PSMAS let us down: Father recounts late son’s battle with kidney failure
When a 26-year-old Dalubuhle Moyo of Tshabalala suburb in Bulawayo succumbed to kidney failure, his father challenged himself to speak out about the challenges faced by people undergoing kidney dialysis under the private health care provider, Premier Service Medical Investment (PSMI).
PSMI is a subsidiary of Premier Services Medical Society (PSMAS).
Dalubuhle Moyo was diagnosed with kidney failure in 2001 and was on dialysis until he passed on 4 February 2023.
Being the second child to die of the same problem in the family, George Moyo spoke to CITE about some of the challenges he went through while seeking medical attention for his son.
Moyo’s son’s medical needs were to be covered by PSMI.
Kidney dialysis is the process of removing excess water, solutes, and toxins from the blood in people whose kidneys can no longer perform these functions naturally.
Dalubuhle had a successful kidney transplant in 2013 but his father felt let down by his medical aid provider.
“The challenge with the transplant was that they needed the anti-rejection tablets, and the application process was tiresome. In 2012 he couldn’t do anything, I would carry him going for his dialysis, but after the transplant, he could do things on his own, drive himself for dialysis,” said Moyo.
Moyo said PSMI recently informed patients going for their dialysis at one of its centres in Bulawayo to move to other health centres as they were about to close the centre due to operational challenges.

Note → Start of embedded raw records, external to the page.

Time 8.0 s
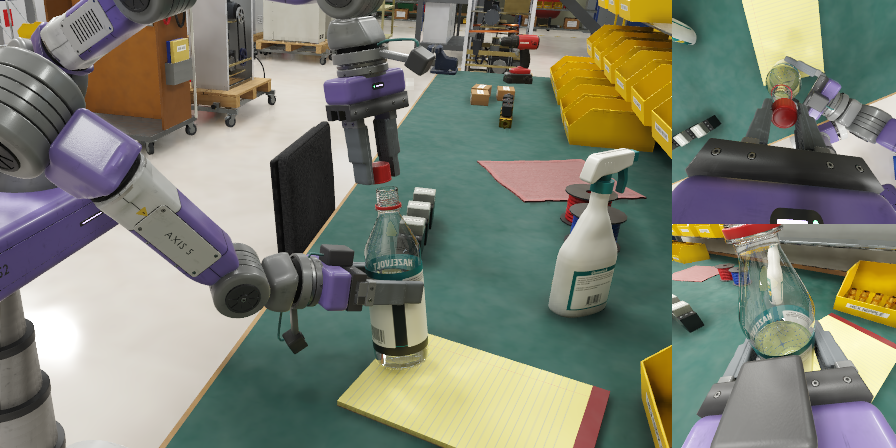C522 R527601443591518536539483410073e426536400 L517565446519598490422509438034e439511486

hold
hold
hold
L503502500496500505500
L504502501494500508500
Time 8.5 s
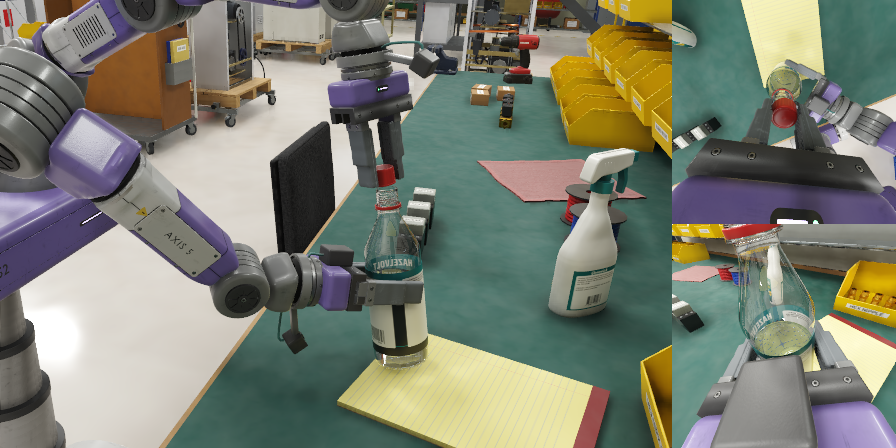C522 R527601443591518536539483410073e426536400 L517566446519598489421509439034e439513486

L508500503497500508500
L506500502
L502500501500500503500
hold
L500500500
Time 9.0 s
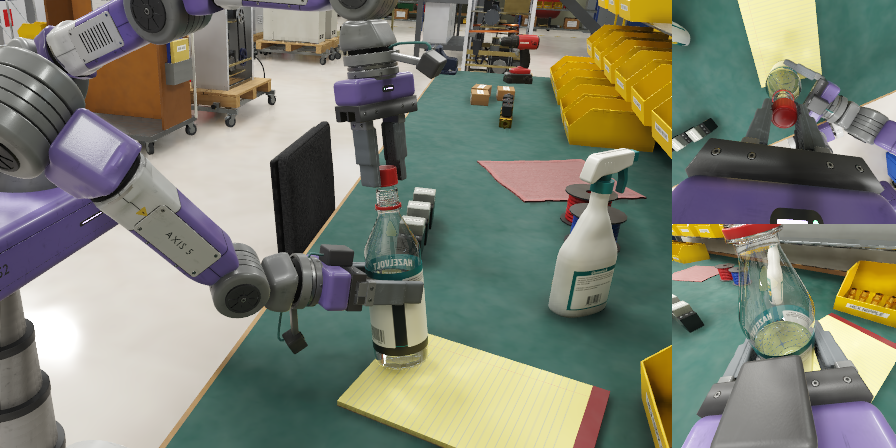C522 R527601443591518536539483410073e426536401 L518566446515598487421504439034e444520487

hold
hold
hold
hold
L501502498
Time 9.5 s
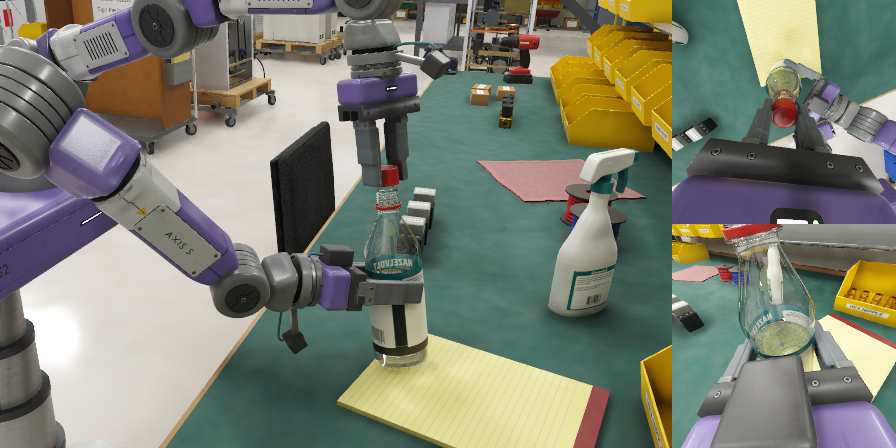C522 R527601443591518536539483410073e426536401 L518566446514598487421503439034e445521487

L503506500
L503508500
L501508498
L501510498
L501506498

“PSMAS has its investment arm known as PSMI which includes pharmacies and hospitals. I don’t even know when they were last efficient. These things are closing down slowly. Being told to use another centre means you have to pay money again,” he said
“The dialysis centre did not have material lines, drip water, bandages and the like, sometimes you go and these things are not available, not necessarily at the same time, you find one or two available things.”

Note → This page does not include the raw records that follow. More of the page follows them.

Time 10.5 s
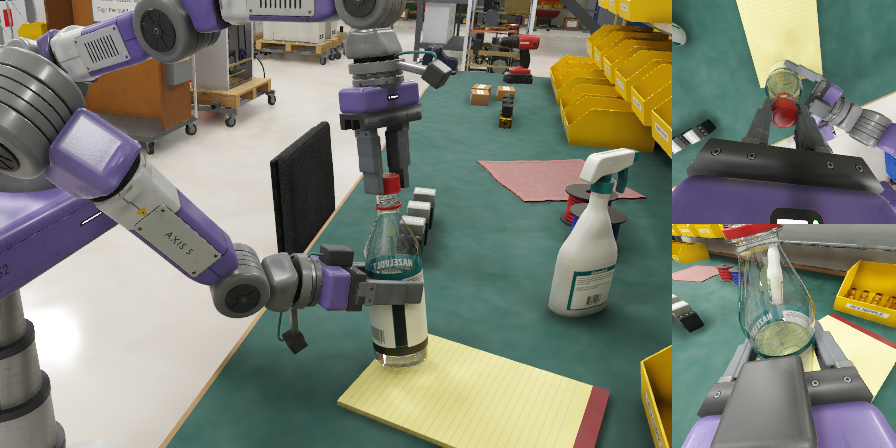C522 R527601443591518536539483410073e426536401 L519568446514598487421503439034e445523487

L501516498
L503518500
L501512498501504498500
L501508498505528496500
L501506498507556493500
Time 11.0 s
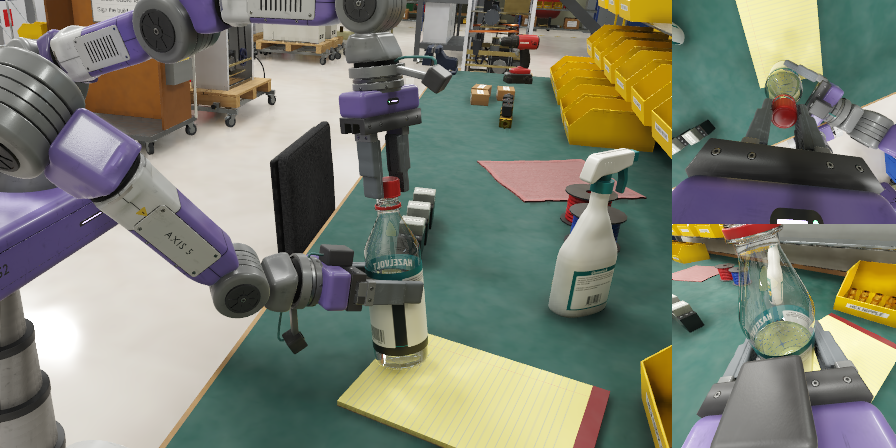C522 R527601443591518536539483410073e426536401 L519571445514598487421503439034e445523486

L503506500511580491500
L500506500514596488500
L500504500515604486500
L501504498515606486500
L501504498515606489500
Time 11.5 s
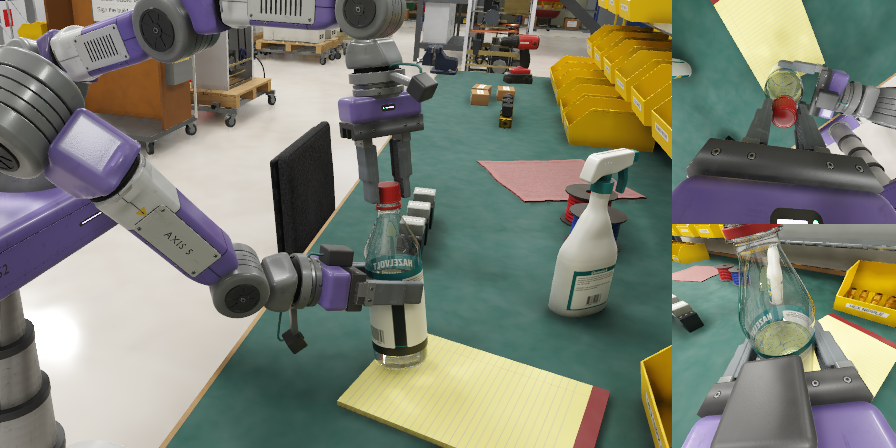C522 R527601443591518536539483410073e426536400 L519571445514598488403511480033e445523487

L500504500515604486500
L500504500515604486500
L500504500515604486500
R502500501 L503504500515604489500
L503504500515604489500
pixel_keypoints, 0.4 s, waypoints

Moyo said despite contributing to the medical aid they were having challenges accessing services.
“But when the needed material is not available you have to buy it on your own and when its not there you go to the black market. When buying in pharmacies, they want foreign currency but we don’t earn it.”
He added that it is unfortunate that even if they get the needed material for their patients, they are however not reimbursed their money back.
“The other challenge had to do with blood tests, every month end they had to test his red cells, when they had to do a transfusion half was being paid by PSMAS while we had to pay the other half in USD,” said Moyo.
“These are the things which we don’t even know where to complain.”
He added, “My concern is what is going to happen if they close, what is going to happen to those who need dialysis, dialysis in itself is an ICU.”
Moyo said private hospitals need foreign currency and they are expensive.
“Maybe it’s me, maybe I didn’t do it correctly. I remember in 2021 I sold my leave days and got money in bonds which was less than US$1000 trying to seek medical help for my son.”
“If we want things to continue like this it’s okay, but if we want things to change something has to be done as there are still people in need of dialysis,” he said.
Contacted for a comment, PSMI spokesperson, Obey Nhakura said the challenges being experienced at PSMI have been widely reported on and are already in the public domain.
“These challenges are mainly emanating from persistent cash flow constraints which have continued to adversely affect operations,” said Nhakura.
He said as of Monday 6 February 2023, only 39% of PSMI units were operational as employees find it difficult to consistently report for duty citing incapacitation.
Nhakura, however, said concerted efforts incorporating numerous relevant stakeholders are underway to rectify the situation.